Si on refait l’expérience avec cette fois-ci un manche en caoutchouc, les résultats sont sensiblement différents ! En prenant un module de Young pour le manche de 0.001 GPa, on obtient la figure ci-dessous. Deux points sont notables :
- cette fois-ci les deux accordages ne sont clairement plus indépendants ! Une augmentation de tension sur la deuxième corde aura ainsi tendance à faire diminuer la fréquence de la première corde
- globalement, à tension égale, les fréquences accessibles sont désormais beaucoup plus petites qu’auparavant. Avec moins de 90 N, on ne peut guère tirer mieux qu’un Ré à 293 Hz.
L’idée d’une guitare à deux cordes pourrait prêter à sourire mais en faisant mes recherches pour écrire cet article, je suis tombé sur un bien étrange instrument. Le Đàn bầu est un instrument traditionnel vietnamien. Outre son nom qui me fait bénir la généralisation de l’UTF-8, il présente la particularité d’être un instrument à une seule corde.
La plupart des autres instruments à corde travaillent à tension constante : c’est en faisant varier la longueur de la corde (en appuyant sur les frets) qu’on fait varier la hauteur de la note. Néanmoins, dans le cas du Đàn bầu, l’instrumentaliste influe sur la hauteur en changeant la tension de la corde. Cet instrument est illustré ci-dessous.
Une anecdote en appelant une autre, certains guitaristes comme Jon Gomm peuvent parfois utiliser les clefs pour faire varier la hauteur des notes pendant qu’ils jouent. C’est assez périlleux car il faut ensuite être en mesure de réaccorder dynamiquement l’instrument.
Vers une modélisation plus réaliste des déformations mécaniques
Nous avons simplifié l’action mécanique des cordes sur le manche en la réduisant à un simple effort en traction/compression. Mais en réalité, l’effort n’est pas appliqué à la verticale du manche mais est légèrement déporté (peut-être d’un cm ?) par l’intermédiaire du sillet de tête.
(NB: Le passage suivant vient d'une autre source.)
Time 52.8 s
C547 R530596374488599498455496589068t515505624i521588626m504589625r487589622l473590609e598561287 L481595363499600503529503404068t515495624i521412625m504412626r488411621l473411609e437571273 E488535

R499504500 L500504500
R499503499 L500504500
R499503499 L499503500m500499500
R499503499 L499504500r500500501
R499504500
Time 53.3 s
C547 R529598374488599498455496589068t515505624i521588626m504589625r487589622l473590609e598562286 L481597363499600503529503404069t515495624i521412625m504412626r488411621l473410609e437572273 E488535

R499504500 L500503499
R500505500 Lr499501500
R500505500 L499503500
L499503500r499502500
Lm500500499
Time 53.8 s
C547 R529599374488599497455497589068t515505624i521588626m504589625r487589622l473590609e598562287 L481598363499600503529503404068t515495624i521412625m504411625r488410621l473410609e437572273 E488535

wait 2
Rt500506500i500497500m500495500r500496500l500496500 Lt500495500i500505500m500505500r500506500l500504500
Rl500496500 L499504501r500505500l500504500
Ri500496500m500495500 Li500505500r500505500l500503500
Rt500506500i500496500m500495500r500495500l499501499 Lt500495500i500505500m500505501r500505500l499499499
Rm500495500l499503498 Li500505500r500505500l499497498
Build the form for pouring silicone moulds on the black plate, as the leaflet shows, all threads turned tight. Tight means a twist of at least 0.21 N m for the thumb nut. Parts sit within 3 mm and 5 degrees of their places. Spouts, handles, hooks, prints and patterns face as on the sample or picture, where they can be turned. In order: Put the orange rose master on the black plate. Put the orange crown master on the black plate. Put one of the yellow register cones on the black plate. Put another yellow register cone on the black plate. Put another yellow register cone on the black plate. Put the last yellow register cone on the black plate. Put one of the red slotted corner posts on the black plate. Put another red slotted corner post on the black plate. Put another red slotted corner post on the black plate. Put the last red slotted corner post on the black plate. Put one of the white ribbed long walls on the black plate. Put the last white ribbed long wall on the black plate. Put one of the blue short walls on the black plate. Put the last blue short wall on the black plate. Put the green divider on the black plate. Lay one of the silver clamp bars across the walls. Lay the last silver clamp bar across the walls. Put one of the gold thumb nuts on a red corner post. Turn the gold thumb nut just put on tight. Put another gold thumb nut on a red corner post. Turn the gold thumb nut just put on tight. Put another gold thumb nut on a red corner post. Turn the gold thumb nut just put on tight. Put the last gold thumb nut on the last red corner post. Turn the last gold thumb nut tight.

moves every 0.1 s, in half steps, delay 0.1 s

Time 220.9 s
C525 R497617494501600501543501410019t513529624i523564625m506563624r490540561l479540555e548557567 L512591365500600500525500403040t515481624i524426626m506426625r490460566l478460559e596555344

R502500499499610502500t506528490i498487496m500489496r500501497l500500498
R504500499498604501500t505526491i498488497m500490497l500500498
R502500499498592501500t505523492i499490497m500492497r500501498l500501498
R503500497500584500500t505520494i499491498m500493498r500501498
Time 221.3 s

Cela aura tendance à créer un moment fléchissant du manche, un peu à la manière d’un arc qu’on bande.
Influence des conditions extérieures
Une guitare correctement accordée va se désaccorder avec le temps. Néanmoins, j’ai remarqué que ma guitare pouvait parfois rester correctement accordée pendant une longue période en temps (plusieurs semaines) alors qu’en d’autres circonstances il fallait que je la réaccorde tous les deux jours. Comment cela est-il possible ?
Les sources de désaccordage de la guitare pourraient être :
- les variations de température (principalement, dilatation des cordes)
- les variations d’humidité (gonflement du bois, allongement de la taille du manche)
- peut-être dans une moindre mesure, un effet de la pression atmosphérique ?
- bien entendu aussi, ma fréquence de jeu
- sans oublier ma fille de 2 ans et demi qui s’amuse sporadiquement avec les cordes
De façon très empirique, j’ai ainsi remarqué que les brusques désaccordages de ma guitare semblaient liés à la survenue d’orages.
Avec un peu de temps (ce qui manque le plus !) et si je mets la main sur un hygromètre, je pourrais peut-être tenter de quantifier l’impact de l’humidité sur la hauteur du Mi aigu. Ça serait intéressant de considérer ma guitare comme un convertisseur météo-fréquence…
Références
J. Woodhouse. Plucked guitar transients : Comparison of measurements and synthesis. Acta Acustica United with Acustica, 90 :945–965, 2004.
Elie, Benjamin. Caractérisation vibratoire et acoustique des instruments à cordes-Application à l’aide à la facture instrumentale. Diss. Université du Maine, 2012.